Length of pericyst (incl. operculum): 67 (73) 80
Length of pericyst (excl. operculum): 56 (66) 75
Length of endocyst (incl. operculum): 63 (67) 74
Length of endocyst (excl. operculum): 46 (58) 68
Width of pericyst: 56 (68) 79
Width of endocyst: 47 (60) 72
Affinities/Comparison:
Yalkalpodinium elangiana differs from the genotype, Y. scutum Morgan 1980, in not exhibiting paracingular protrusions and in having sporadically ornamented endophragm, microreticulate periphragm, being paratabulate, of intermediate size and having a compound operculum. Yalkalpodinium indicum (Jain & Taugourdeau-Lanz 1973) Morgan 1980 is similar in morphology to Y. scutum, but has a small apical horn. The species Ambonosphaera hemicavata Prauss 1989 is similar in overall morphology and size to Yalkalpodinium elangiana. However, A. hemicavata is bicavate and significantly more longitudinally elongate. The parasulcus in A. hemicavata is relatively wide and prominent, with several small claustra inserted around the antapical parasulcal paraplate. Furthermore, Prauss (1989) described the endophragm of A. hemicavata as being 'fossulate, alveolate as well as rugulate to baculate' (translation). The endophragm of Y. elangiana is never fossulate (grooved) or alveolate (punctoreticulate). Morgan (1980) transfereed the Tithonian Cyclonephelium areolatum Cookson & Eisenack 1960 to Yalkalpodinium. However, this was rejected by Stover & Williams (1987, p. 231) as, in their opinion, this taxon is questionably cavate and lenticular. We disagree with Stover & Williams (1987) as the holotype and our topotype material show indisputable cavation. However, we suggest a provisional transfer to Yalkalpodinium on the basis that we have seen no evidence of claustra. Furthermore, in Y? areolatum the endophragm bears many more periphragm support structures than in Y. elangiana, and the condition approaches holocavation. .The other two unequivocal species of Yalkalpodinium, Y. indicum and Y. scutum are both Early Cretaceous (Neocomian-Albian) Indo-Pacific species and may be conspecific.

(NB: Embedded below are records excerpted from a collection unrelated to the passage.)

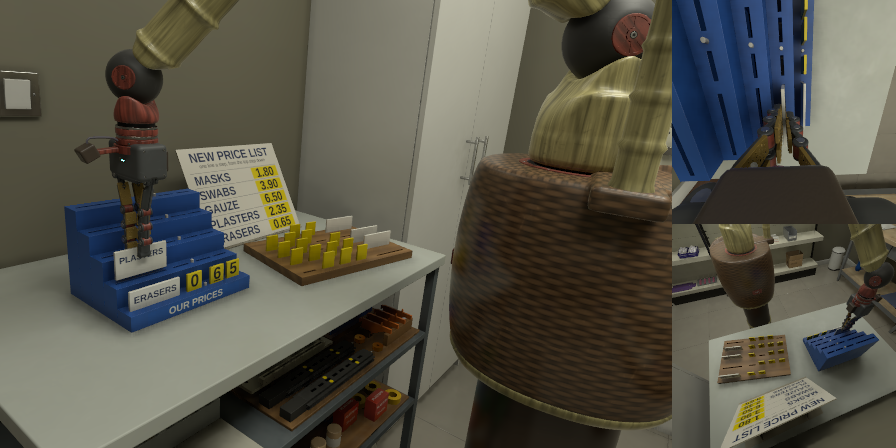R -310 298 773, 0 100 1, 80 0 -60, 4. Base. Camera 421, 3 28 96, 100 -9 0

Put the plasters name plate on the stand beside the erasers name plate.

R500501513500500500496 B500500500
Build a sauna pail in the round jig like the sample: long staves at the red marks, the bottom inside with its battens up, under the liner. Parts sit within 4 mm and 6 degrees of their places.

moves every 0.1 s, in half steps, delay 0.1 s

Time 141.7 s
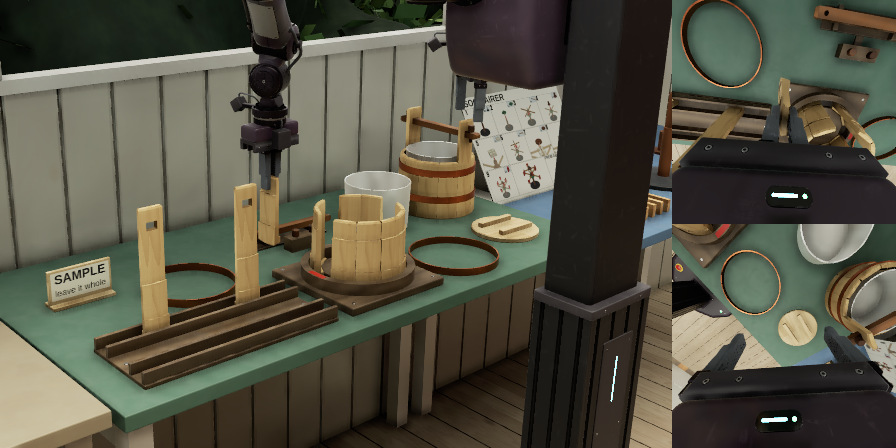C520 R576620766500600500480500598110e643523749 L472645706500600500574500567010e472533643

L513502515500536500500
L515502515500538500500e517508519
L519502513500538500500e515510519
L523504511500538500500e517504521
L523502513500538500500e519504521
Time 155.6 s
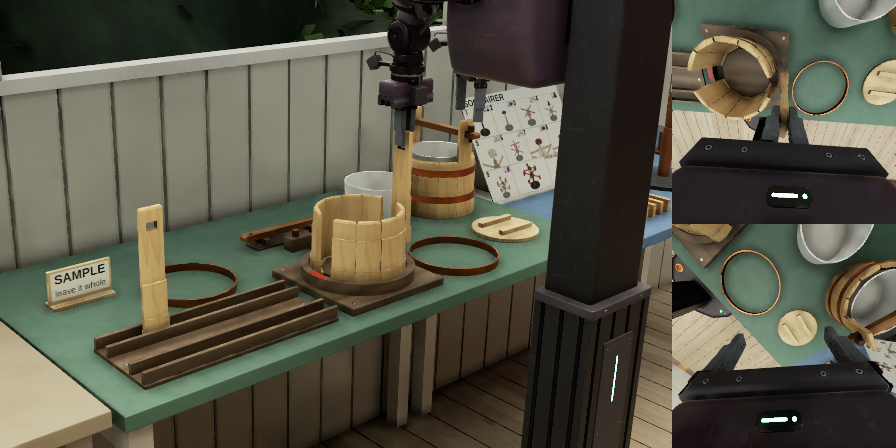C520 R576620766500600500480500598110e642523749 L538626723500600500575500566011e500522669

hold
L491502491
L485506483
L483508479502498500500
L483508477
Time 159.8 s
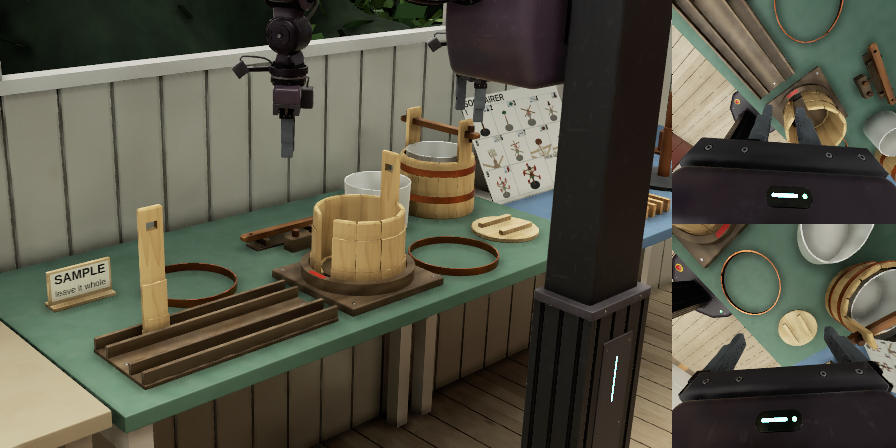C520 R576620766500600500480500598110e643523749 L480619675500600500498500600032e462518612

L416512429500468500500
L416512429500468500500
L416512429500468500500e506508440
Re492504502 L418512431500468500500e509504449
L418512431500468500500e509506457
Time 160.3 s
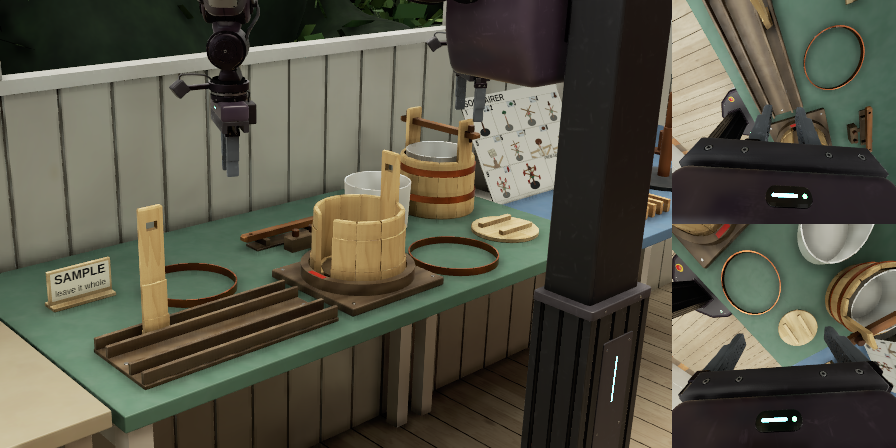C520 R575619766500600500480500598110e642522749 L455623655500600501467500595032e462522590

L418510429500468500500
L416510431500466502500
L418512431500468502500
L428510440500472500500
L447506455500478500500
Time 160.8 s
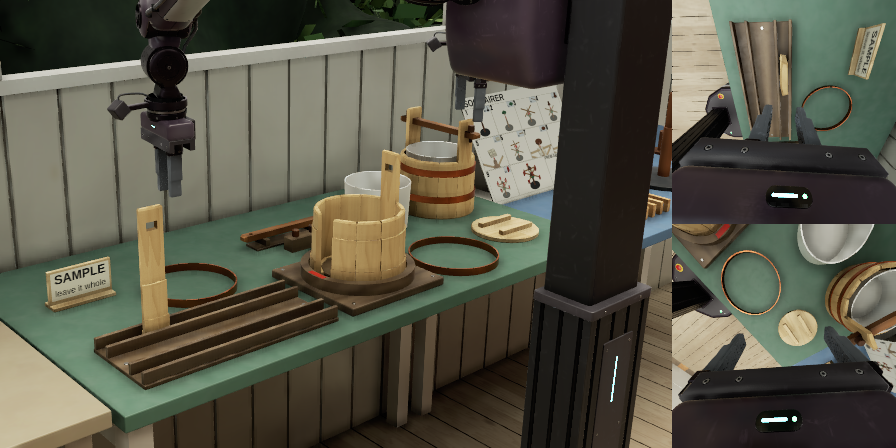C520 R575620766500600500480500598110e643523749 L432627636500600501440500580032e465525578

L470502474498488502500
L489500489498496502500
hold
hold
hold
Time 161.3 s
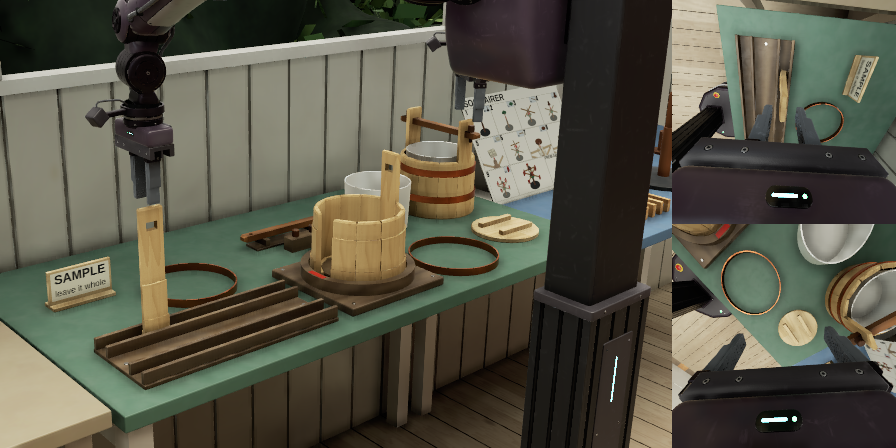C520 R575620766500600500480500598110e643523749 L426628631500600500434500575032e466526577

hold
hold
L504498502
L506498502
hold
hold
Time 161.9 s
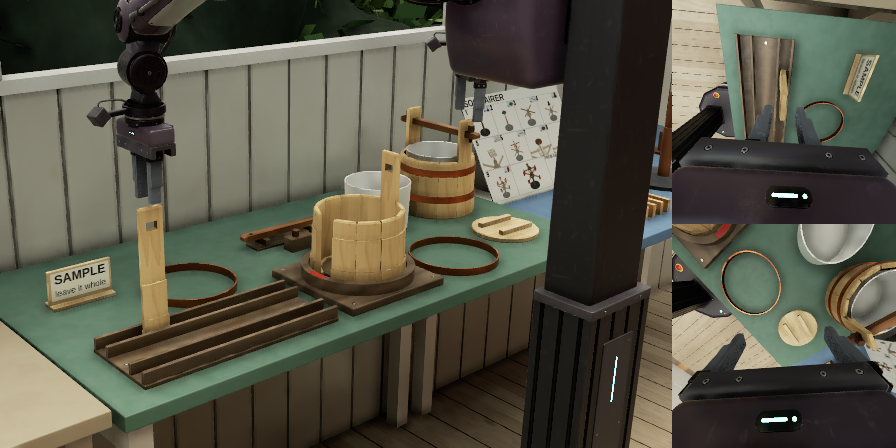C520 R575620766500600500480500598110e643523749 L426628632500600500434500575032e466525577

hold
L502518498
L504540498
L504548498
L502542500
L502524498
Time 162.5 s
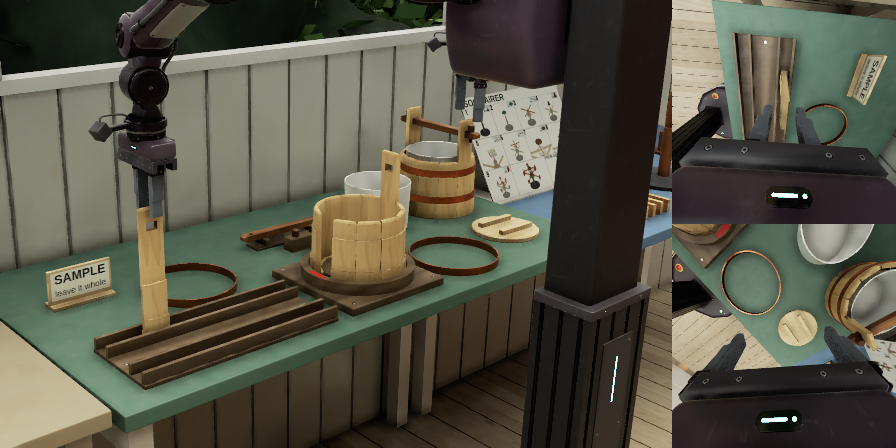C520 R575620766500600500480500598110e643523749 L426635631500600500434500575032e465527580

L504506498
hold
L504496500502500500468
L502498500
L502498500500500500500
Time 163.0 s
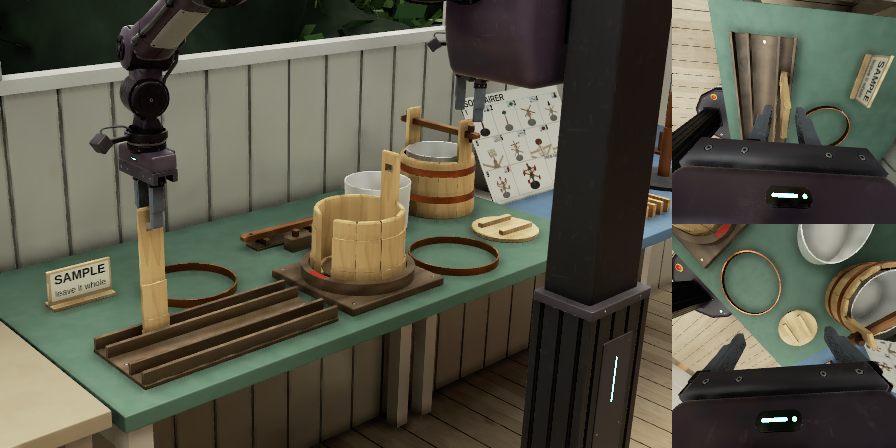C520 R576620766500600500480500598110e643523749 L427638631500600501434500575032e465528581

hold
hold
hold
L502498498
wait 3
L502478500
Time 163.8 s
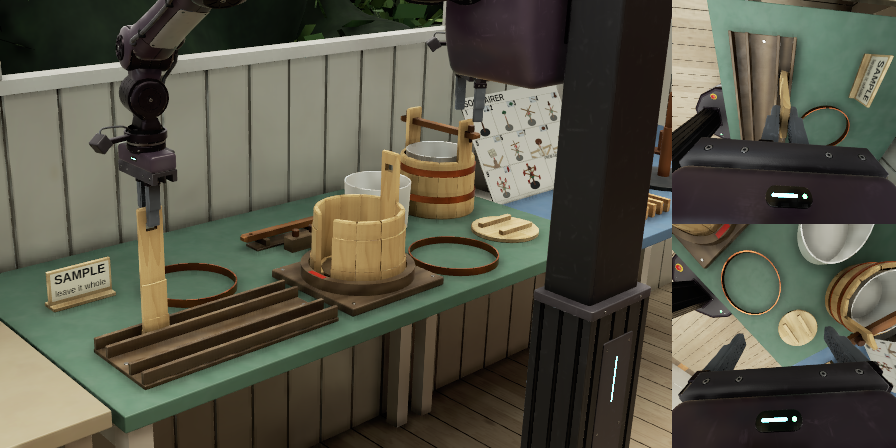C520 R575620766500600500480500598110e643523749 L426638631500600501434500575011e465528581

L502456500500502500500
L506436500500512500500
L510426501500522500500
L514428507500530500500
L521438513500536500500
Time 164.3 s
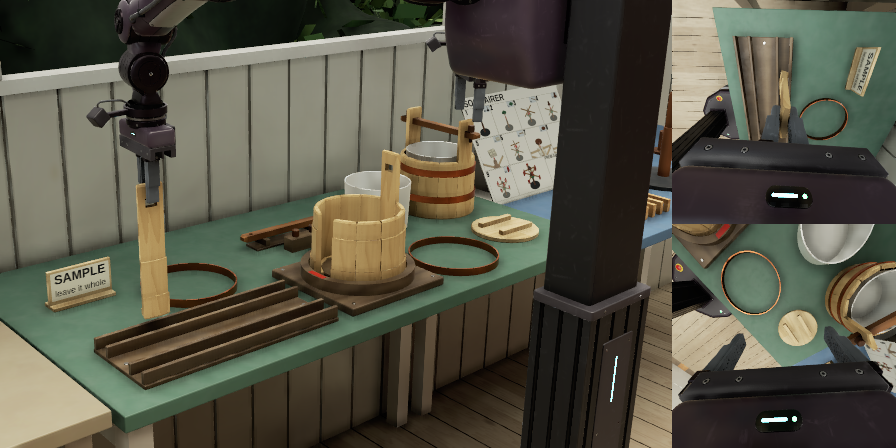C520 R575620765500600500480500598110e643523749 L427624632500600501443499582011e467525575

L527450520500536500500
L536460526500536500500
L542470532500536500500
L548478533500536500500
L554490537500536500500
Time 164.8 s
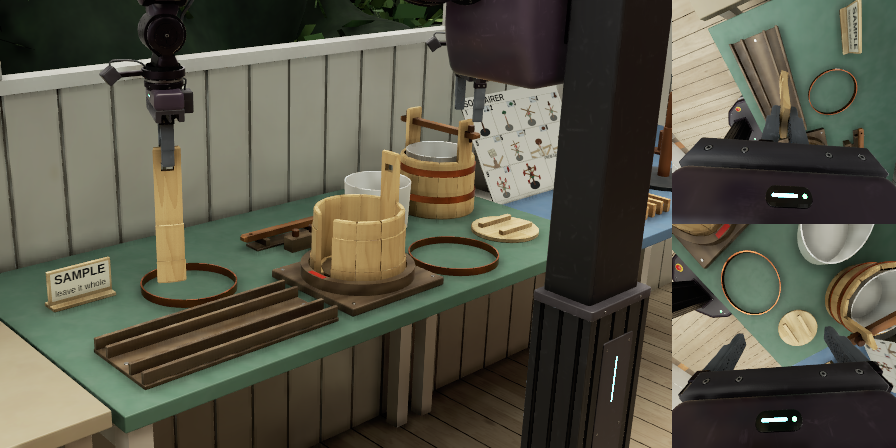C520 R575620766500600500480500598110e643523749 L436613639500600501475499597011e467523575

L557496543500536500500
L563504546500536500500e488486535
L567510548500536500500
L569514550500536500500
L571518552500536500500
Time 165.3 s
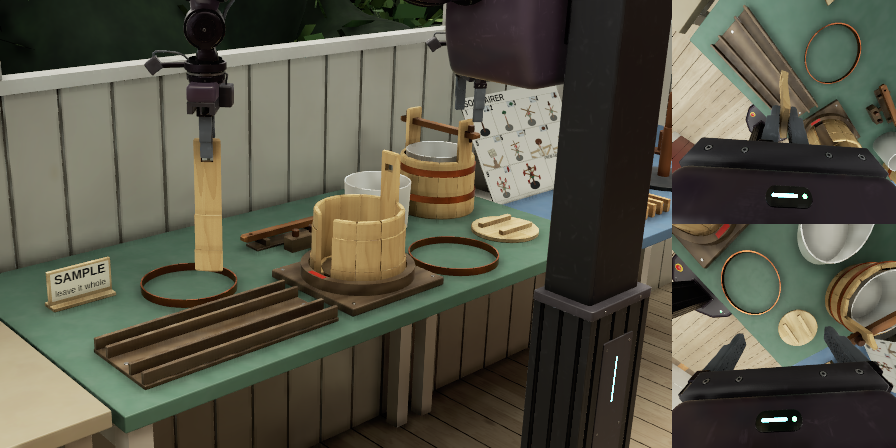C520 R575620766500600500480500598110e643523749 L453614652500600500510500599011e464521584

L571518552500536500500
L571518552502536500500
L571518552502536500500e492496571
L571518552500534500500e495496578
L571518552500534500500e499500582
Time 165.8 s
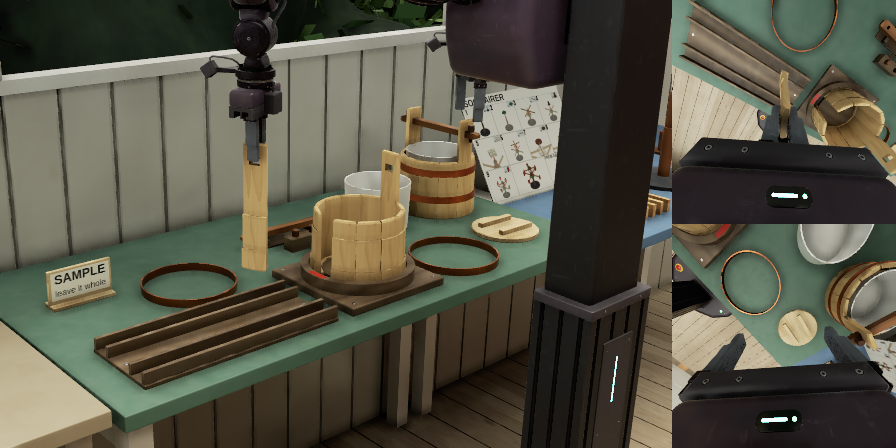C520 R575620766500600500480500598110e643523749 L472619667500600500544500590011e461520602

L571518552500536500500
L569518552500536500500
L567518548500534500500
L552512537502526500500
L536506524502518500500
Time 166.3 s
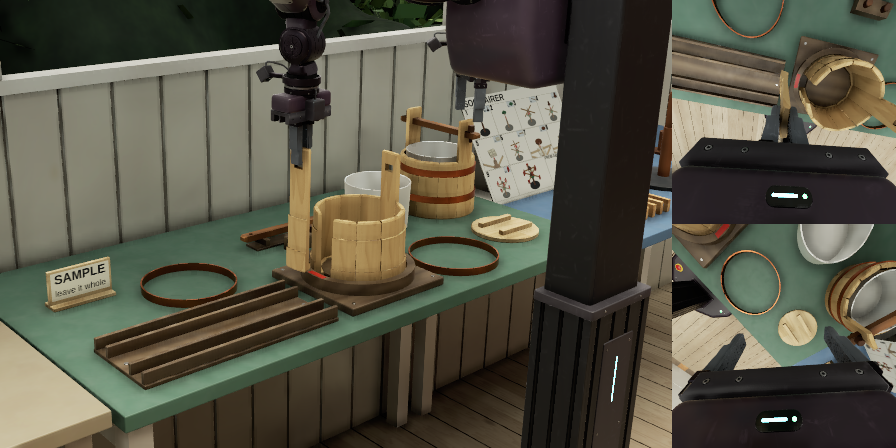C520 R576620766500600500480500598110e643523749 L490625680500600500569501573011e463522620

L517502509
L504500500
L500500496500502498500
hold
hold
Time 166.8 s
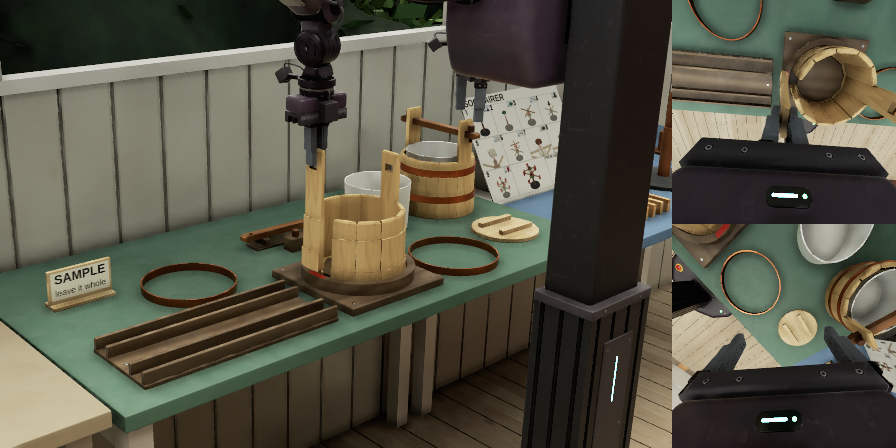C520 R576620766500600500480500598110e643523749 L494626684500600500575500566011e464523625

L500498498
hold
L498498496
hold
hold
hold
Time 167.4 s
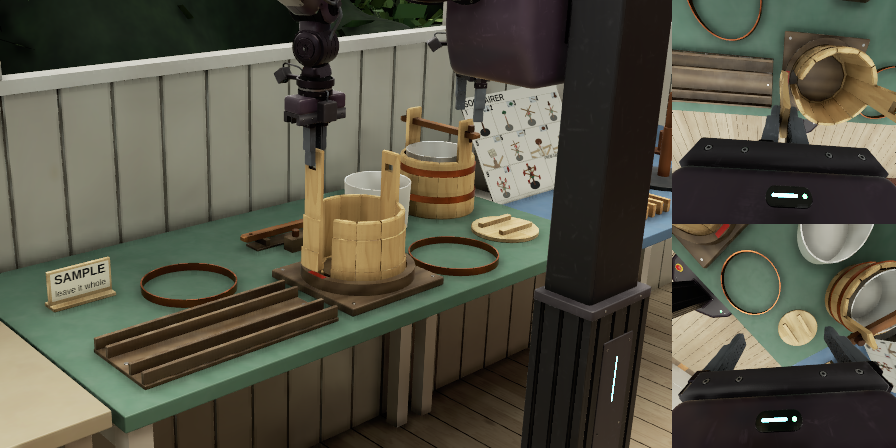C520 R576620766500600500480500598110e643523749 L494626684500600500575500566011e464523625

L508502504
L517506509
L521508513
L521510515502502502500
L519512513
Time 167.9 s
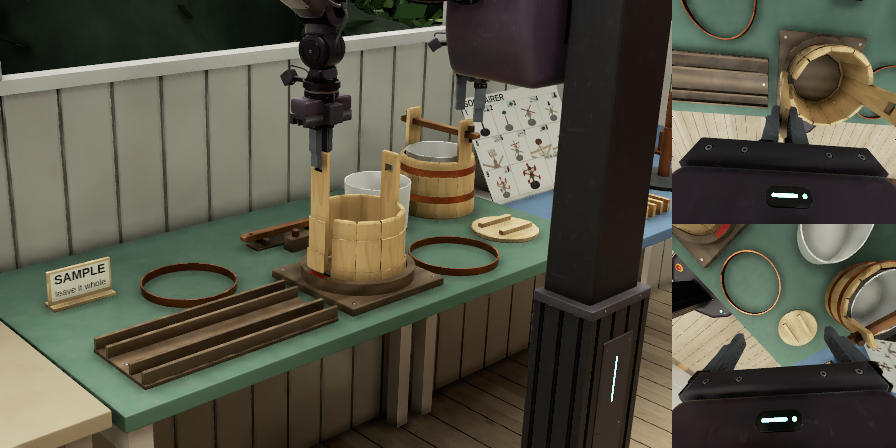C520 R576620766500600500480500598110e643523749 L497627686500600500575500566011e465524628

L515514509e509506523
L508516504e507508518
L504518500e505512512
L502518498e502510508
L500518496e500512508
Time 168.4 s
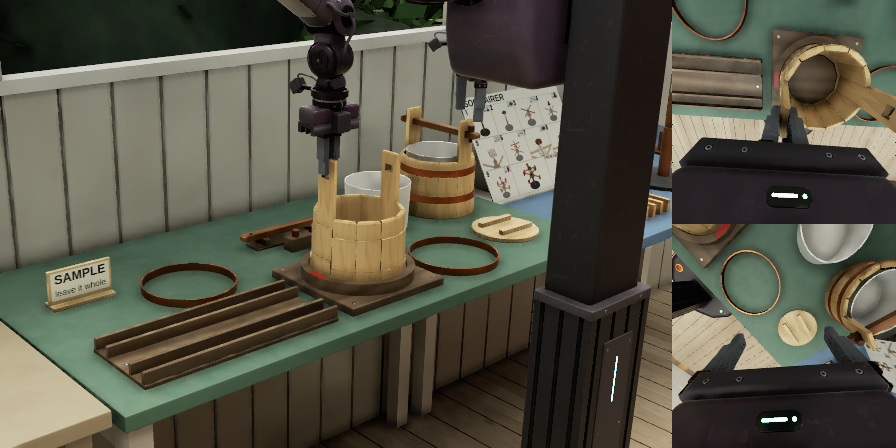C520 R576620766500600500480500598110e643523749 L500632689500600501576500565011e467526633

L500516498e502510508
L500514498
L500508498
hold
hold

Comments. The apical archaeopyle in this species has normally operated and the resulting prominent midventral parasulcal notch, formed by the loss of the relatively large 1' paraplate, is a characteristc feature. The operculum appears to be compound; the 1' paraplate frequently is observed detached from both the loisthocyst and the other apical paraplates. Specimens of Yalkalpodinium elangiana may rarely have thin, solid processes inserted between the cyst wall layers in the peripheral regions in both hemispheres. These processes are not consistently and/or extensively developed and therefore the species is deemed to be circumcavate and not holocavate. The periphragm is microreticulate to occasionally microscabrate; it encloses a pericoel which is usually best developed on the hypocyst and is typically 5-6 µm wide. The lacunae in the periphragm have widely differing concentrations, for example they are often relatively sparse in the middorsal and midventral areas. They are also virtually absent in the paracingulum and parasulcus. By contrast, they may be relatively densely inserted in the peripheral areas of the cyst. The lacunae are normally between 1 and 2 µm in diameter. One, occasionally two, ovoidal claustra may penetrate the periphragm at the antapex. Claustra are also present in the genotype, Yalkalpodinium scutum (see Morgan, 1980. pl31, figs 15-18). The two cyst layers are in contact over most of the dorsal and ventral areas, and there is a distinct border marking wall separation approaching the cyst periphery. The species may exhibit one or more dark, subspherical accumulation bodies within the endocoel of the cyst, normally close to the paracingular area. The paracingulum is essentially equatorial in position, however the hypocyst may be slightly longer than the epicyst.